Centre for Health Informatics, University of New South Wales, Sydney, Australia.
PLoS One. 2011 Apr 4;6(4):e17964. doi: 10.1371/journal.pone.0017964.
The phylogenetic profile of a gene is a reflection of its evolutionary history and can be defined as the differential presence or absence of a gene in a set of reference genomes. It has been employed to facilitate the prediction of gene functions. However, the hypothesis that the application of this concept can also facilitate the discovery of bacterial virulence factors has not been fully examined. In this paper, we test this hypothesis and report a computational pipeline designed to identify previously unknown bacterial virulence genes using group B streptococcus (GBS) as an example. Phylogenetic profiles of all GBS genes across 467 bacterial reference genomes were determined by candidate-against-all BLAST searches,which were then used to identify candidate virulence genes by machine learning models. Evaluation experiments with known GBS virulence genes suggested good functional and model consistency in cross-validation analyses (areas under ROC curve, 0.80 and 0.98 respectively). Inspection of the top-10 genes in each of the 15 virulence functional groups revealed at least 15 (of 119) homologous genes implicated in virulence in other human pathogens but previously unrecognized as potential virulence genes in GBS. Among these highly-ranked genes, many encode hypothetical proteins with possible roles in GBS virulence. Thus, our approach has led to the identification of a set of genes potentially affecting the virulence potential of GBS, which are potential candidates for further in vitro and in vivo investigations. This computational pipeline can also be extended to in silico analysis of virulence determinants of other bacterial pathogens.

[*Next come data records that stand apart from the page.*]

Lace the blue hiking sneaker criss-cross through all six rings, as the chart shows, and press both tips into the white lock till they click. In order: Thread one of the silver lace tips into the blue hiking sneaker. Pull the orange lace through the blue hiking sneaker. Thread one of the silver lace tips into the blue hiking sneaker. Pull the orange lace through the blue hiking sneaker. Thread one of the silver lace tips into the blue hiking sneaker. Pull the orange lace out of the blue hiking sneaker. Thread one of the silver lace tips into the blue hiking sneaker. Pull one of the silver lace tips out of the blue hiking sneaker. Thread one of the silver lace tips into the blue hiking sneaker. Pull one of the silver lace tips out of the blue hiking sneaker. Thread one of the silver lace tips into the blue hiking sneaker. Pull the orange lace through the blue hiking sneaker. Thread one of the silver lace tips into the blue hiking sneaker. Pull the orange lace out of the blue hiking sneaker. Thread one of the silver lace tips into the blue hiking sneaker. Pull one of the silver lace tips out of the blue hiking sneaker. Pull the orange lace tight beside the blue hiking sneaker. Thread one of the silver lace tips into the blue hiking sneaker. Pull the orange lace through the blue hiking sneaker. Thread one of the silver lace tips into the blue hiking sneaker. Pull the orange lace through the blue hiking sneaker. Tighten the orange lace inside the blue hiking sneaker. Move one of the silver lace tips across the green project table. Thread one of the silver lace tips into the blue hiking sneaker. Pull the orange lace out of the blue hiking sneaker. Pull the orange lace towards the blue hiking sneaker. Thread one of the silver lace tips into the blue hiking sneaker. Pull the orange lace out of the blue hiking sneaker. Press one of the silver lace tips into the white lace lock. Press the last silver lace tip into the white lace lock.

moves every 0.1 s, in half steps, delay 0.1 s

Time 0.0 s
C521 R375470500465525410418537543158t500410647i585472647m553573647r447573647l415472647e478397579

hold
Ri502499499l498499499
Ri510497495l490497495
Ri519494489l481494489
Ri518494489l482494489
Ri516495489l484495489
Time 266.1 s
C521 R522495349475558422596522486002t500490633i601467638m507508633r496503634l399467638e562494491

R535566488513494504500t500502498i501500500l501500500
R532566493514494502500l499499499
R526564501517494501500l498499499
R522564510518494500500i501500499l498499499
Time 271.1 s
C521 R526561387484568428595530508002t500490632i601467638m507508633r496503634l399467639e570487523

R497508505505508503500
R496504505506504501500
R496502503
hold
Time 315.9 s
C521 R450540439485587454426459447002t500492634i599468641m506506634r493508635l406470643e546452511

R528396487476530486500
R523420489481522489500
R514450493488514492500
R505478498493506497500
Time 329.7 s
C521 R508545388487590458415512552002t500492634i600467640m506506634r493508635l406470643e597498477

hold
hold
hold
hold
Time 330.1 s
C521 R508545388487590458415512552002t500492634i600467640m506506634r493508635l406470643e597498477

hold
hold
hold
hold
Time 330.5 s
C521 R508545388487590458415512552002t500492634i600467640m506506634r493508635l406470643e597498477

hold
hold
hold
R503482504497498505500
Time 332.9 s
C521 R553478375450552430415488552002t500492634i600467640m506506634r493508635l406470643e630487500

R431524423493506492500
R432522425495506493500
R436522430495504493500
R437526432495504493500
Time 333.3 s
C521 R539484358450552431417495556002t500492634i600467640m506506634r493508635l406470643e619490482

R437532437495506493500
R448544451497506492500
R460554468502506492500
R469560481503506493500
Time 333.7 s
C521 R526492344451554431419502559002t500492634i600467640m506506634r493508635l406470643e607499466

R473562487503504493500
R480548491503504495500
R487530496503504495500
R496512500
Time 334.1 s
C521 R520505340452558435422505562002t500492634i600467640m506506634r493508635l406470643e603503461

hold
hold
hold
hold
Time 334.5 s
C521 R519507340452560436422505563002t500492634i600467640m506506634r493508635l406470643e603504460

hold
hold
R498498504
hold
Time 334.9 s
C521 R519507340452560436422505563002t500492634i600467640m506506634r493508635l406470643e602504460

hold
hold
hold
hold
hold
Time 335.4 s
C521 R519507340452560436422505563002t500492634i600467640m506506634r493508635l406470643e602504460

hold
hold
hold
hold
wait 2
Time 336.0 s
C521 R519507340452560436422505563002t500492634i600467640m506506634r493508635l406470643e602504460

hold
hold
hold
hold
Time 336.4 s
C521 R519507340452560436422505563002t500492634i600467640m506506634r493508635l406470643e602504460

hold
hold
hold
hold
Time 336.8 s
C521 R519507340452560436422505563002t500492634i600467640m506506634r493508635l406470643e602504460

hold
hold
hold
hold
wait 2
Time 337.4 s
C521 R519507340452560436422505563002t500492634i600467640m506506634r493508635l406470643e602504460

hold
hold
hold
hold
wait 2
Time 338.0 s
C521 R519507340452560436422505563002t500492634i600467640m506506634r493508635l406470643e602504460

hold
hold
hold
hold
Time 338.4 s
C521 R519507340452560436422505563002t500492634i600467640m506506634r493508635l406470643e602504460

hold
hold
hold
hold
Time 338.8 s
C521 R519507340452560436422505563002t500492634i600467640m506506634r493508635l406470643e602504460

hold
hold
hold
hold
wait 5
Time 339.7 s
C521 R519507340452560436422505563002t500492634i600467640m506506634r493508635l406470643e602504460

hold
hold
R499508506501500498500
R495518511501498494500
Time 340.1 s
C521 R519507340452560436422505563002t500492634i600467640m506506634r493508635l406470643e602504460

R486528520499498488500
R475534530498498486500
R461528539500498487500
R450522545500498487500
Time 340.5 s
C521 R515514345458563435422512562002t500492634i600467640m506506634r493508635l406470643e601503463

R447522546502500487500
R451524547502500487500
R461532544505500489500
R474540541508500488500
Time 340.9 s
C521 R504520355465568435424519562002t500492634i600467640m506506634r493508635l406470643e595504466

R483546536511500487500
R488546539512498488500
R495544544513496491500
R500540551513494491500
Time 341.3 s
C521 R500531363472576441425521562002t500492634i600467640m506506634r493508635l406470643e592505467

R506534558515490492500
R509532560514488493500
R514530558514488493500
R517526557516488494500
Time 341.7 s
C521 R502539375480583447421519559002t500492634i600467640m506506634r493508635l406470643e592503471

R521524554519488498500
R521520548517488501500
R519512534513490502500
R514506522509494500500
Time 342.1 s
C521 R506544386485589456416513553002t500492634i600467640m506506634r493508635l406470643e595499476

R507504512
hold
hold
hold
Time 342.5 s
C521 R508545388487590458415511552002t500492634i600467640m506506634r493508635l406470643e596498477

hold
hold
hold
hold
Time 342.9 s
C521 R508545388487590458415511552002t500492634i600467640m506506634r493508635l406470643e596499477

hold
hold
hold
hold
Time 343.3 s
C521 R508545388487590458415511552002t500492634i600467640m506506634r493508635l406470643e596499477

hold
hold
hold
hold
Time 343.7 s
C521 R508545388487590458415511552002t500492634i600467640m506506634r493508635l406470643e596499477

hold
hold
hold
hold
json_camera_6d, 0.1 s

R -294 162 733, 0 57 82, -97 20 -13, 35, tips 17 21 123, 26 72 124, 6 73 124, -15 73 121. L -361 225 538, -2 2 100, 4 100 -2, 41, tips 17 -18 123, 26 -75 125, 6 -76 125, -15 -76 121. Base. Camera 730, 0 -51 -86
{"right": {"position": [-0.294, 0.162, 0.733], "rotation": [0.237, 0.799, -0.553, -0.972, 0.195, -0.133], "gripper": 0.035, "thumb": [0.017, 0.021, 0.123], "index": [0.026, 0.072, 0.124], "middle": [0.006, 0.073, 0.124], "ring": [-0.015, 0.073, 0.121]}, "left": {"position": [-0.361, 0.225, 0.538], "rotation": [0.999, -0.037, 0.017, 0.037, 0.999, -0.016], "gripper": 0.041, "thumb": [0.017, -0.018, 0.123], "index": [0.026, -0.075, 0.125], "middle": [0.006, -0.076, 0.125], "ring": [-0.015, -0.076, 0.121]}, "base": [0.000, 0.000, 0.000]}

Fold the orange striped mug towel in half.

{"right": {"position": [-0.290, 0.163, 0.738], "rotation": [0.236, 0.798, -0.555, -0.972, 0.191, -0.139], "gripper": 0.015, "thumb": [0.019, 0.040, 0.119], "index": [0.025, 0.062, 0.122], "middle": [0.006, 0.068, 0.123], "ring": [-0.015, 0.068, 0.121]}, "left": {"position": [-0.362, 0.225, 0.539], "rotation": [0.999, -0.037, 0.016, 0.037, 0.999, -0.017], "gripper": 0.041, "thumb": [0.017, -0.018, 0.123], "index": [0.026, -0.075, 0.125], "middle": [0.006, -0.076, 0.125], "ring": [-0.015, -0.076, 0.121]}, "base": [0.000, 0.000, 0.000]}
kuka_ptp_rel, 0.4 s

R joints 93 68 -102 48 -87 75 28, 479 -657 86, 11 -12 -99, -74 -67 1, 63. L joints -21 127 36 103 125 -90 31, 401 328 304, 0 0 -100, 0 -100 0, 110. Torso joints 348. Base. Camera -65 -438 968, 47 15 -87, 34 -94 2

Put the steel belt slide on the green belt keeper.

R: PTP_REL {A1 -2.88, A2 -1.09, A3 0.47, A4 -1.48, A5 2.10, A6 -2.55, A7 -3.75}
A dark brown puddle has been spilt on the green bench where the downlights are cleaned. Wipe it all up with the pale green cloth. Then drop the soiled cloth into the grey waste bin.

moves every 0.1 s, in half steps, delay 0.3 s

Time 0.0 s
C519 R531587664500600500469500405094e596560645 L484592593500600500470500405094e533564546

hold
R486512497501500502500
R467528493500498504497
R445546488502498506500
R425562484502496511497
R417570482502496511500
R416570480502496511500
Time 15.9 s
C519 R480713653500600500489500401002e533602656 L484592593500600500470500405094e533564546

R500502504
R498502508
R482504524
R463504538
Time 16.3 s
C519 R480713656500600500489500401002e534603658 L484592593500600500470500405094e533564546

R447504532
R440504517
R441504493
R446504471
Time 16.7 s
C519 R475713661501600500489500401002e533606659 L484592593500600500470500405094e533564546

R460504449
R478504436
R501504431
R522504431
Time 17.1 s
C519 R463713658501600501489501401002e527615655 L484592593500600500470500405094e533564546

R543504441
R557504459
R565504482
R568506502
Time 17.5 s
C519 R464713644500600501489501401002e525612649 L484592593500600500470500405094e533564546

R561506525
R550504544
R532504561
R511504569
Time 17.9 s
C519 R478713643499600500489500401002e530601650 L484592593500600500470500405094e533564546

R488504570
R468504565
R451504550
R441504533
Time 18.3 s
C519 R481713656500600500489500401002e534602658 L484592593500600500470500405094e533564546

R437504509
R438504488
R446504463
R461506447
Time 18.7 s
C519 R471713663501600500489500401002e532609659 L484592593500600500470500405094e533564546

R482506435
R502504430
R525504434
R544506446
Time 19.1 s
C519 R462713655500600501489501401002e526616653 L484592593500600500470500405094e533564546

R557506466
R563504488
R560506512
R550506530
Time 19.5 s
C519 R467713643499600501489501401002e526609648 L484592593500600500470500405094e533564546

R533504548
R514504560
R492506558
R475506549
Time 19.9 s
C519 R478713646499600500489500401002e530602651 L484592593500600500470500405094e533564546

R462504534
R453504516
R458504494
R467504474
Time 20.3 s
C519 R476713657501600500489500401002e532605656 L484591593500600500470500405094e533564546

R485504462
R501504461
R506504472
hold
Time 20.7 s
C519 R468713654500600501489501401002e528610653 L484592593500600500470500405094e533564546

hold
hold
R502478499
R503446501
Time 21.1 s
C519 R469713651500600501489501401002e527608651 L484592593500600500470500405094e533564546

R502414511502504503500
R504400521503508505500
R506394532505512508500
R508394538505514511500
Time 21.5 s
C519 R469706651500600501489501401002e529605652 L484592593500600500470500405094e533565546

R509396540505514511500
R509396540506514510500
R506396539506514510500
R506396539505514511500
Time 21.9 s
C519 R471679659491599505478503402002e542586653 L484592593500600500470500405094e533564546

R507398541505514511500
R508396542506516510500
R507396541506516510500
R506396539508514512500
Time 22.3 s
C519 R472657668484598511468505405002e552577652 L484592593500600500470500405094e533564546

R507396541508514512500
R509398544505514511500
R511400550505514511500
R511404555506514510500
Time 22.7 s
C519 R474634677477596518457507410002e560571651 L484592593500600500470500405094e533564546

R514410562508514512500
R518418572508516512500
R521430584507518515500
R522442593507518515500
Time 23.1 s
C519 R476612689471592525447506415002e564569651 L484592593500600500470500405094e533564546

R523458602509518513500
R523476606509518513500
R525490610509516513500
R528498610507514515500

基因的系统发生谱是其进化历史的反映,可以定义为在一组参考基因组中基因的差异存在或不存在。它已被用于促进基因功能的预测。然而,应用这一概念也有助于发现细菌毒力因子的假设尚未得到充分检验。在本文中,我们检验了这一假设,并报告了一个计算流程,该流程旨在使用 B 群链球菌(GBS)作为示例来识别以前未知的细菌毒力基因。通过候选物与所有 BLAST 搜索确定了所有 GBS 基因在 467 个细菌参考基因组中的系统发生谱,然后通过机器学习模型来识别候选毒力基因。使用已知的 GBS 毒力基因进行的评估实验表明,在交叉验证分析中具有良好的功能和模型一致性(ROC 曲线下面积分别为 0.80 和 0.98)。在 15 个毒力功能组中的每个组的前 10 个基因的检查中,发现了至少 15 个(119 个中的 15 个)与其他人类病原体的毒力相关的同源基因,但以前未被认为是 GBS 中潜在的毒力基因。在这些排名较高的基因中,许多编码假定的蛋白质,这些蛋白质可能在 GBS 毒力中发挥作用。因此,我们的方法导致了一组可能影响 GBS 毒力潜力的基因的鉴定,这些基因是进一步进行体外和体内研究的潜在候选基因。此计算流程还可以扩展到其他细菌病原体的毒力决定因素的计算机分析。